Global Technology Forum
MySpace: Responding to rivals moving into his space
29 Jun 2007

By Richard Waters in San Francisco

FROM THE FINANCIAL TIMES

Chris DeWolfe seems uncharacteristically defensive. A co-founder of MySpace, he runs a business that came from nowhere over the past two years to become one of the internet’s most popular services.

Yet, on a trip to Silicon Valley this week, it was the local infatuation with upstarts like Facebook and YouTube that seemed uppermost on the Los Angeles-based executive’s mind.

Facebook has emerged on both sides of the Atlantic as the new “flavour of the month” in social networking.

Once a site for college students, the site has opened its doors to other users and allowed other internet companies to build their services onto of its platform, triggering a wave of interest.

“They were smart, those were two of the variables that helped a lot of our growth,” says Mr DeWolfe – although he strongly denies that this has had any impact on MySpace’s own trajectory.

“The idea that users are leaving MySpace for Facebook is not true and not borne out by the numbers,” he says.

While it has been growing much faster, Facebook’s audience in the US is little more than a third the size of MySpace’s, according to ComScore, internet analyst.

Yet Facebook’s rise shows that MySpace is fast losing its uniqueness as the only site to attract a mass audience looking to socialise online.

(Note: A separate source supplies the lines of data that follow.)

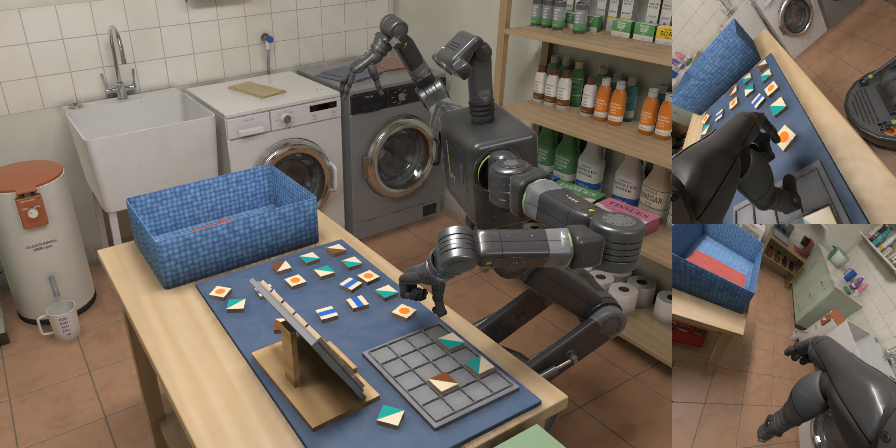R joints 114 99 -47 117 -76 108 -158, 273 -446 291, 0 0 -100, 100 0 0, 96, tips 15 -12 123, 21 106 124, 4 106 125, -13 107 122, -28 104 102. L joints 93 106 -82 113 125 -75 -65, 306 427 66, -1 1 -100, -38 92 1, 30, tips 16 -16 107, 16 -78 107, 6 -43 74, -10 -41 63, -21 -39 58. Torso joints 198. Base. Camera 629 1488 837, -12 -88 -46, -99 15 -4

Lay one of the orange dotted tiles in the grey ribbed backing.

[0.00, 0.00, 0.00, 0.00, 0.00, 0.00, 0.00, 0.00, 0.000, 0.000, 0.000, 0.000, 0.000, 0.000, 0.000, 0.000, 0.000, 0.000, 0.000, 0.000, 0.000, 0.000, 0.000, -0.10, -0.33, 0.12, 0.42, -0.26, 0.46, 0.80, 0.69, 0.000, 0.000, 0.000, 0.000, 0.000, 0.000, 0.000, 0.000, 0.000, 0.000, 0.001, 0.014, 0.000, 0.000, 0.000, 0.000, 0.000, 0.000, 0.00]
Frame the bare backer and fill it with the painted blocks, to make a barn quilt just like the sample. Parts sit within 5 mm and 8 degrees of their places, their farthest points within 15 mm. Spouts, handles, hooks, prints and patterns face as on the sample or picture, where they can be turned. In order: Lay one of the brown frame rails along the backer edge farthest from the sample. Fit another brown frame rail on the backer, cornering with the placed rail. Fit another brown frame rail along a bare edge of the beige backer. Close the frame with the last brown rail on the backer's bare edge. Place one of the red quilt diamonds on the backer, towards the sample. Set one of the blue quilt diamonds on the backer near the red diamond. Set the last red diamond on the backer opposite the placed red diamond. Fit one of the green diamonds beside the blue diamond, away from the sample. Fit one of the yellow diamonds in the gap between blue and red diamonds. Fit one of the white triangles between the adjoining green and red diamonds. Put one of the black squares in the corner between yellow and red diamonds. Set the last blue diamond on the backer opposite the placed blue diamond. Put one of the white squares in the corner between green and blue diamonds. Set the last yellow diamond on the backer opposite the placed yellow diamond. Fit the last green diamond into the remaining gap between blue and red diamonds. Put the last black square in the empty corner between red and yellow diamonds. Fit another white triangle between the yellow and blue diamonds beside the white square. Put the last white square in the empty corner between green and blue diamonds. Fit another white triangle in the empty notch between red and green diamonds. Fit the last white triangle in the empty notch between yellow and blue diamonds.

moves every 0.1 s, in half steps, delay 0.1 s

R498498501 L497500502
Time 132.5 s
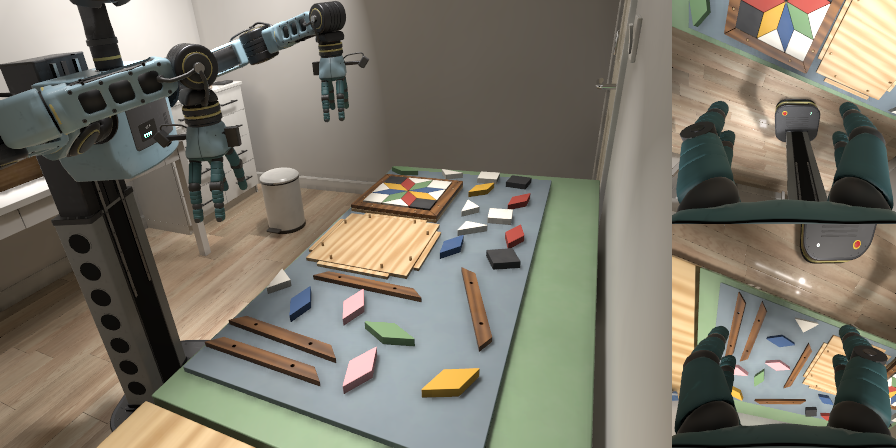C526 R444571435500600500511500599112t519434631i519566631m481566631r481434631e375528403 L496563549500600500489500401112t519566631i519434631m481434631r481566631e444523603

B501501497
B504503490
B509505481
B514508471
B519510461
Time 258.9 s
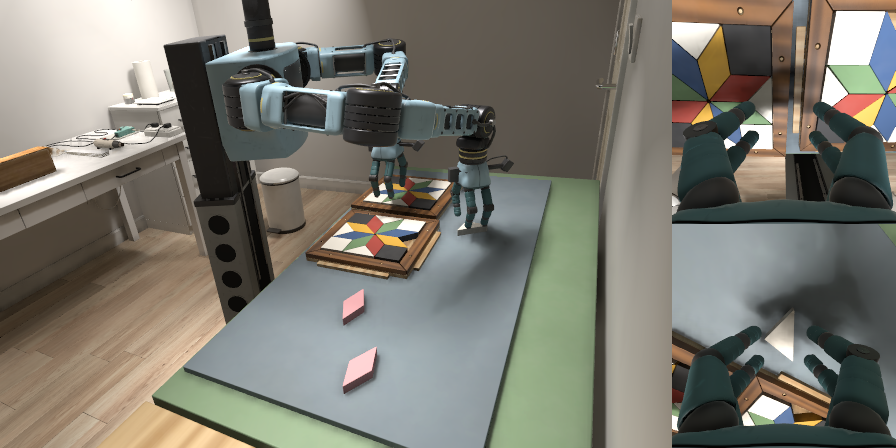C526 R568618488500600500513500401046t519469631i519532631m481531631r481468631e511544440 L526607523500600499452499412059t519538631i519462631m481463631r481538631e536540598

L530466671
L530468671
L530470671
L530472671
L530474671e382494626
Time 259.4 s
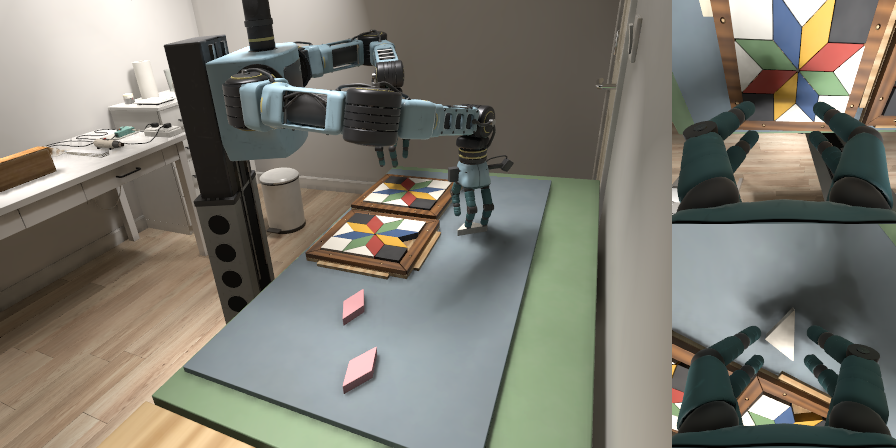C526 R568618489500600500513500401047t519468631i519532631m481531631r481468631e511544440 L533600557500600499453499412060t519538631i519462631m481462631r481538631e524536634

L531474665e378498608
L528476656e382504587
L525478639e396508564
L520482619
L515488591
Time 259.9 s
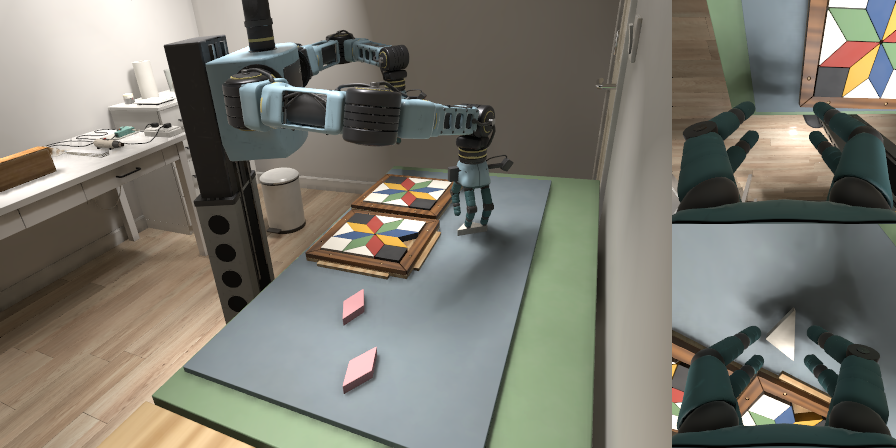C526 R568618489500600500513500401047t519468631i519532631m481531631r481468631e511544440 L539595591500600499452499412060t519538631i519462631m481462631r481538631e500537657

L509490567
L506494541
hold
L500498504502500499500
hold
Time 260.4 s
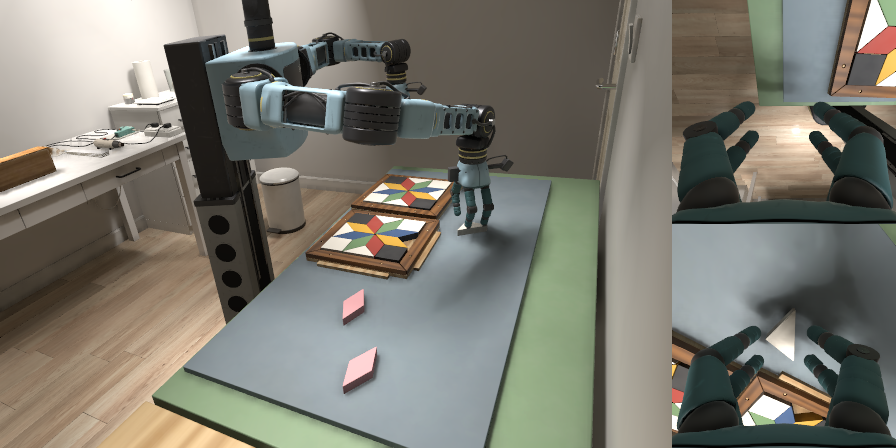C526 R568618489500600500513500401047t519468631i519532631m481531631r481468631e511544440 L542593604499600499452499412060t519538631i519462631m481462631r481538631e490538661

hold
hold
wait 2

Many users are becoming members of multiple networks, creating a new level of competition for attention.

“There is an overlap between the networks – you do different things on different networks,” says Joanna Shields, head of international operations at Bebo.

Even Rupert Murdoch appeared to endorse this new dynamic, pointing out the new popularity of Facebook in an interview with the Wall Street Journal recently.

Mr DeWolfe, who says he talked to Mr Murdoch about the comment, brushes off his boss’s remarks.

Another Silicon Valley upstart is also looming large on Mr DeWolfe’s radar screen.

He says soon he expects YouTube to add new features in an attempt to turn its service into a fully fledged social networking site. At the same time, he has his eyes firmly on YouTube’s own audience: MySpace upgraded its own video service this week with the launch of MySpaceTV.

This is a YouTube-like service intended to accelerate the site’s transformation into a mainstream entertainment service.

The skirmish between these two giants of so-called user-generated content is set to have a powerful effect on the online media landscape.

Mr DeWolfe questions YouTube’s ability to graft a social network on to its bare-bones video service.

“To change ingrained behaviour is pretty complicated,” he says. “You go on to YouTube to watch video, not socialise.”

The next step for MySpace, which already has a sizeable video audience, will be to add professionally produced content, says Mr DeWolfe.

It is the scale of its audience and the willingness of MySpace’s members to share ideas about their favourite music or video with friends that will draw TV studios and others, he adds.

“Community is a differentiator,” he says.

News Corp’s own assessment of the value of that community has clearly risen sharply of late.

The company recently approached Yahoo about swapping MySpace for 25 per cent of the internet portal, a deal that would have valued the social network at around $12bn, though that approach came to nothing.